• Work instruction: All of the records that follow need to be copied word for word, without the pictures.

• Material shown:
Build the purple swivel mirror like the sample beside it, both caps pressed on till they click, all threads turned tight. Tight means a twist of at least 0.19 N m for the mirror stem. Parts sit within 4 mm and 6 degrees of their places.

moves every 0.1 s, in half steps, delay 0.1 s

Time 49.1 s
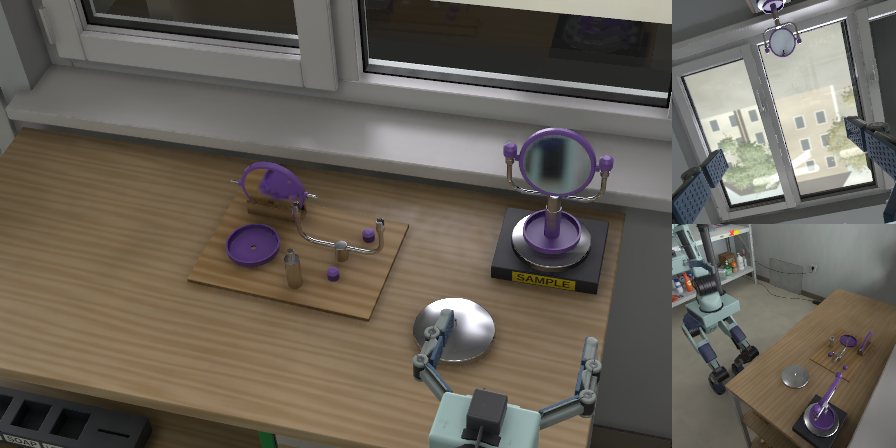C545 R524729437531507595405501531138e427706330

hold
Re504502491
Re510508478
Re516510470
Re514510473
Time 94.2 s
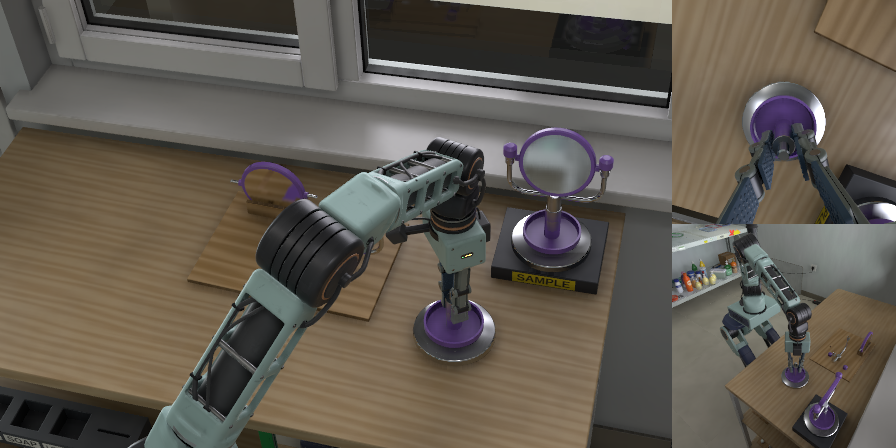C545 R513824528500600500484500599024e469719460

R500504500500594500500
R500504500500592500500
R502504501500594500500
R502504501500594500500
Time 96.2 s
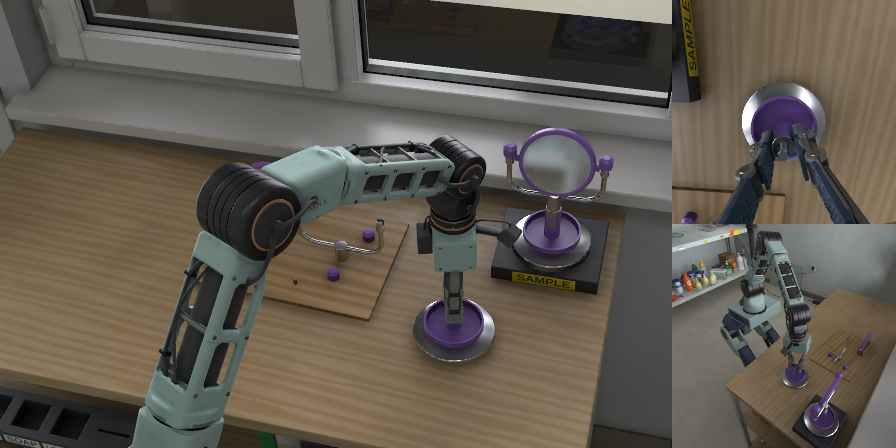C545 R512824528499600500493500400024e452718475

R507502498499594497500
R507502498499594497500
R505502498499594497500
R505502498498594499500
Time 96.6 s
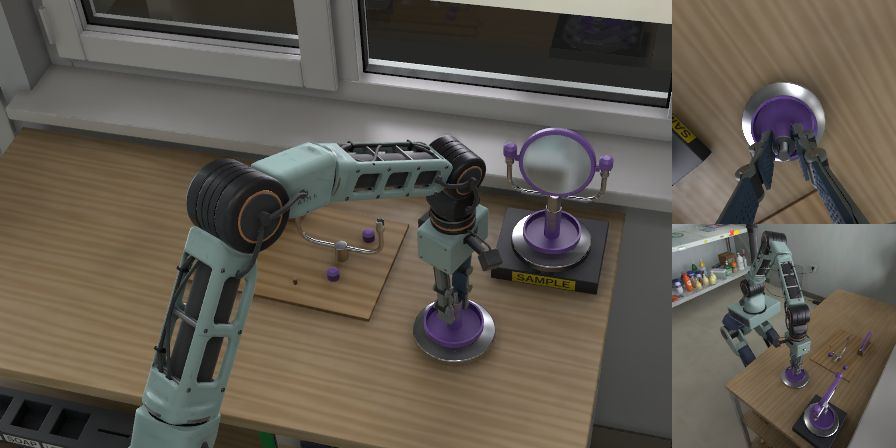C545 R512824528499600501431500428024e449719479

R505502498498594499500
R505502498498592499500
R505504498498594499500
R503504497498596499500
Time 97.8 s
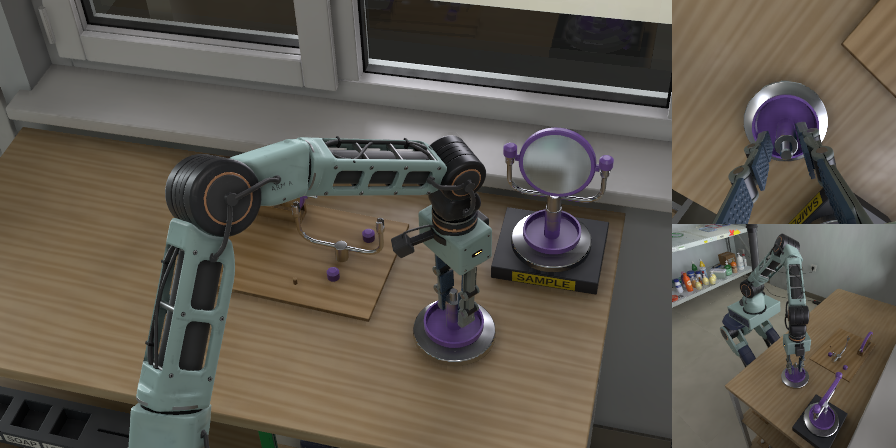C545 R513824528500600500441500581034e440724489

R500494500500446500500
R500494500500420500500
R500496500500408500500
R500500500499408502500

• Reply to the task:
Build the purple swivel mirror like the sample beside it, both caps pressed on till they click, all threads turned tight. Tight means a twist of at least 0.19 N m for the mirror stem. Parts sit within 4 mm and 6 degrees of their places.

moves every 0.1 s, in half steps, delay 0.1 s

Time 49.1 s
C545 R524729437531507595405501531138e427706330

hold
Re504502491
Re510508478
Re516510470
Re514510473
Time 94.2 s
C545 R513824528500600500484500599024e469719460

R500504500500594500500
R500504500500592500500
R502504501500594500500
R502504501500594500500
Time 96.2 s
C545 R512824528499600500493500400024e452718475

R507502498499594497500
R507502498499594497500
R505502498499594497500
R505502498498594499500
Time 96.6 s
C545 R512824528499600501431500428024e449719479

R505502498498594499500
R505502498498592499500
R505504498498594499500
R503504497498596499500
Time 97.8 s
C545 R513824528500600500441500581034e440724489

R500494500500446500500
R500494500500420500500
R500496500500408500500
R500500500499408502500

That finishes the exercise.